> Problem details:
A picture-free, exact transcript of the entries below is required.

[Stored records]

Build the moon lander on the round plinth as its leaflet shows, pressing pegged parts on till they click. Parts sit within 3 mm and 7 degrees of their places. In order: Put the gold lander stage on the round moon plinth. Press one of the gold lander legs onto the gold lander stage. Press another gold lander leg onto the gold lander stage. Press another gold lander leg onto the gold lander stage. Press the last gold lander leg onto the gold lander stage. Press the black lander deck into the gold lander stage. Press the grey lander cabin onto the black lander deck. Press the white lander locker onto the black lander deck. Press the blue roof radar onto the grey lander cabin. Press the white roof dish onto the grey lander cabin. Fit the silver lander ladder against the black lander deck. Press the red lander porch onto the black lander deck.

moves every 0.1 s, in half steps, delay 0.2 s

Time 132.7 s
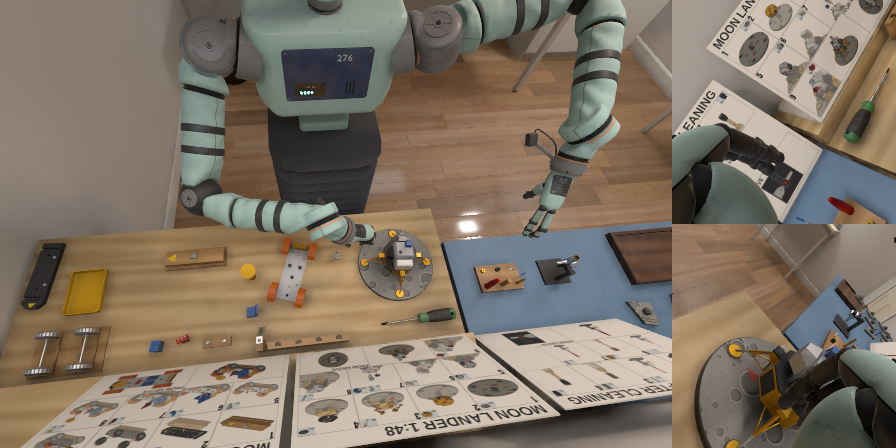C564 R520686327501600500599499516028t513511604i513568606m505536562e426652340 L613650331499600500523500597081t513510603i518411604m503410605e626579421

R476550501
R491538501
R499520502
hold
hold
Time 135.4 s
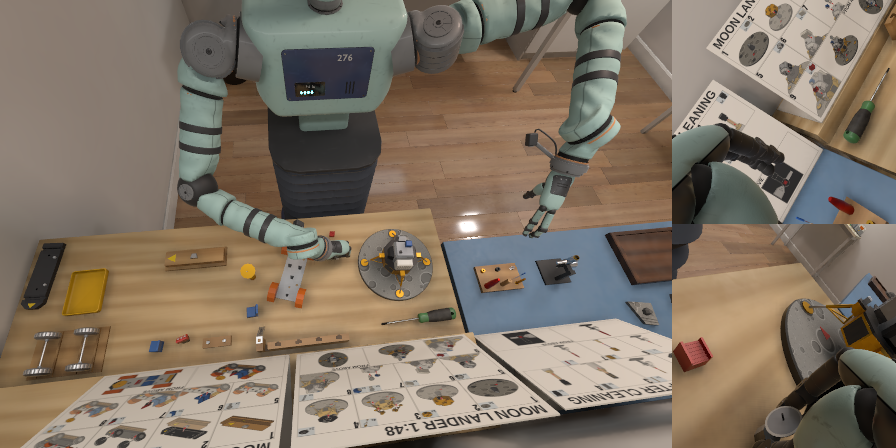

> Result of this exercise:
Build the moon lander on the round plinth as its leaflet shows, pressing pegged parts on till they click. Parts sit within 3 mm and 7 degrees of their places. In order: Put the gold lander stage on the round moon plinth. Press one of the gold lander legs onto the gold lander stage. Press another gold lander leg onto the gold lander stage. Press another gold lander leg onto the gold lander stage. Press the last gold lander leg onto the gold lander stage. Press the black lander deck into the gold lander stage. Press the grey lander cabin onto the black lander deck. Press the white lander locker onto the black lander deck. Press the blue roof radar onto the grey lander cabin. Press the white roof dish onto the grey lander cabin. Fit the silver lander ladder against the black lander deck. Press the red lander porch onto the black lander deck.

moves every 0.1 s, in half steps, delay 0.2 s

Time 132.7 s
C564 R520686327501600500599499516028t513511604i513568606m505536562e426652340 L613650331499600500523500597081t513510603i518411604m503410605e626579421

R476550501
R491538501
R499520502
hold
hold
Time 135.4 s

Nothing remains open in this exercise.